The first college-level road safety club in the state was formed at the college in association with the Kerala Motor Vehicle Department.

===Cult a Way===
Cult a Way is the annual technical and cultural festival of SCT. It was started in 2011 and took off rapidly to become one of the major college festivals in Kerala. The event lasts four or five days and almost all colleges in the state participate. The events includes technical workshops and cultural events like dance programs, treasure hunt, quizzes, fashion shows, and so on. Cult a Way attracts students and others in large numbers. Vishal Dadlani, Sonu Kakkar, Jonita Gandhi, Rasika Shekhar, Lucky Ali, Brodha V, The Local Train, When Chai Met Toast, and Divine Connection are some who have done gigs at Cult a Way. Cult a Way is also famous for hosting IDonate, a Limca record breaking event in 2014.

===AutoBahn===

AutoBahn is a student-run technical festival that lasts two to three days. The festival has auto shows, seminars, and other events. Contests involving automobiles are also conducted, which draw a large number of participants. The festival is held with the support of the Motor Vehicles Department of the Government of Kerala.
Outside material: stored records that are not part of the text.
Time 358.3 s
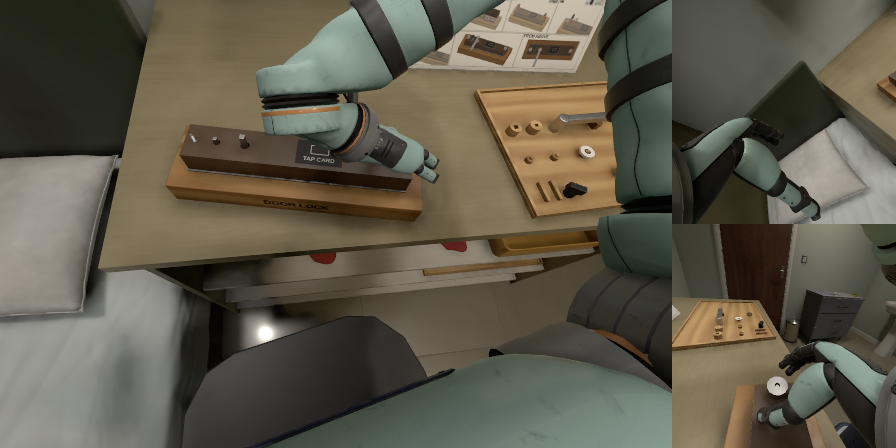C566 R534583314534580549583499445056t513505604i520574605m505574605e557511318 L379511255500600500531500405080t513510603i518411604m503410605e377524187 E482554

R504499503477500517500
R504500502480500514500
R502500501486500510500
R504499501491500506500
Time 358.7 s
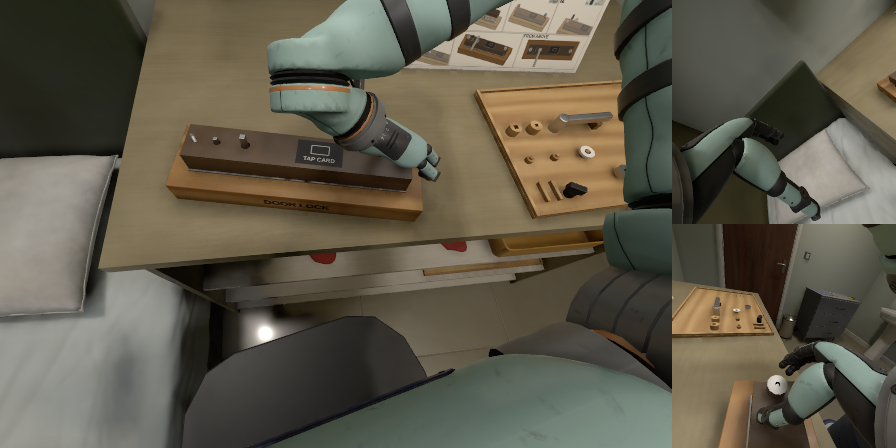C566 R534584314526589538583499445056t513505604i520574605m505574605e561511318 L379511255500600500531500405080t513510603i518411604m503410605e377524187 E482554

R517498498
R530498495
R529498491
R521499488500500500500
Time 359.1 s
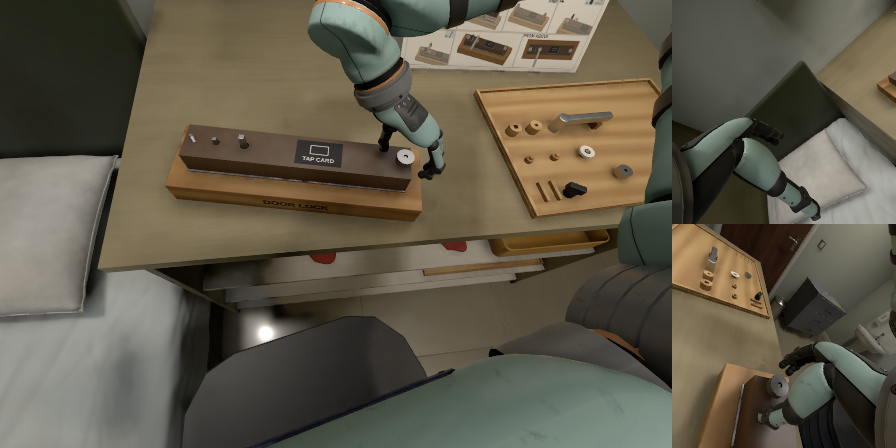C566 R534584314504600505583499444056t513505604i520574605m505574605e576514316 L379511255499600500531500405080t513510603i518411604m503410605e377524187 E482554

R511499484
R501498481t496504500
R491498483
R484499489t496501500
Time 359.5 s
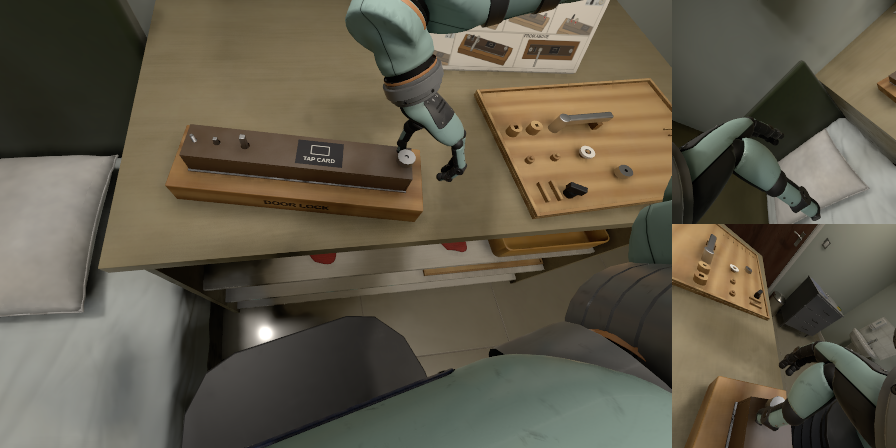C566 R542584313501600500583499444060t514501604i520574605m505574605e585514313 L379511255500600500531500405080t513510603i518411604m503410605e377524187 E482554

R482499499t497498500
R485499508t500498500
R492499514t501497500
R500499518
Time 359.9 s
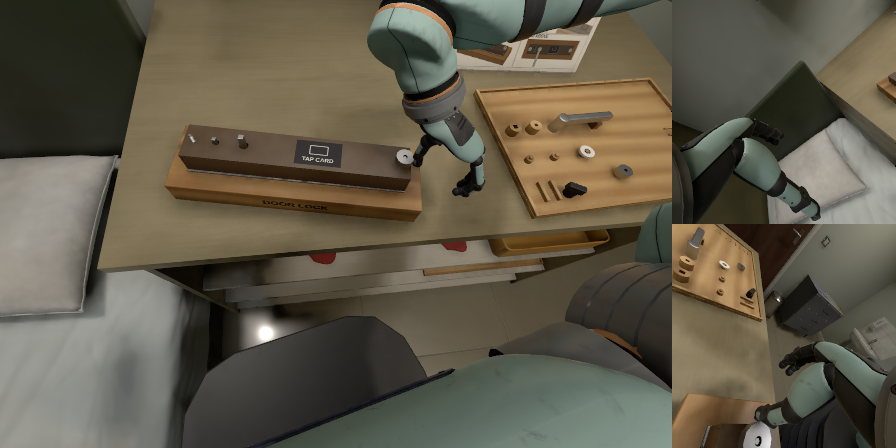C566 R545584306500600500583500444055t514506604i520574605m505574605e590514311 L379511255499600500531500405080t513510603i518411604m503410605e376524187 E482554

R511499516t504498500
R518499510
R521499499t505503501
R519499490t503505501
The festival is normally conducted as part of Cult A Way. In 2013, Autobahn India's top stunt riding team GhostRyderZ (GRz) was hugely successful, drawing an audience of over 5000 people, and with over 10,000 tickets were sold. In the following year, the Stunt Show performance of world-acclaimed Rafal Pasierbek ($tunter 13) was attended by more than 6000 people.

==Centre for Continuing Education==

The Continuing Education Centre runs training programs for engineering college teachers. The centre also conducts skill-oriented training programs for the general public.

==Flexibility in programs==

SCT follows the syllabus and academic guidelines issued by University of Kerala. However, the college also offers a wide range of electives for its students, including e-commerce, vehicle design, aerospace engineering, aviation electronics, neural networks, mechatronics, fuzzy logic, image processing and optoelectronics. It is the second engineering college in Kerala to have a mechatronics lab after the National Institute of Technology Calicut.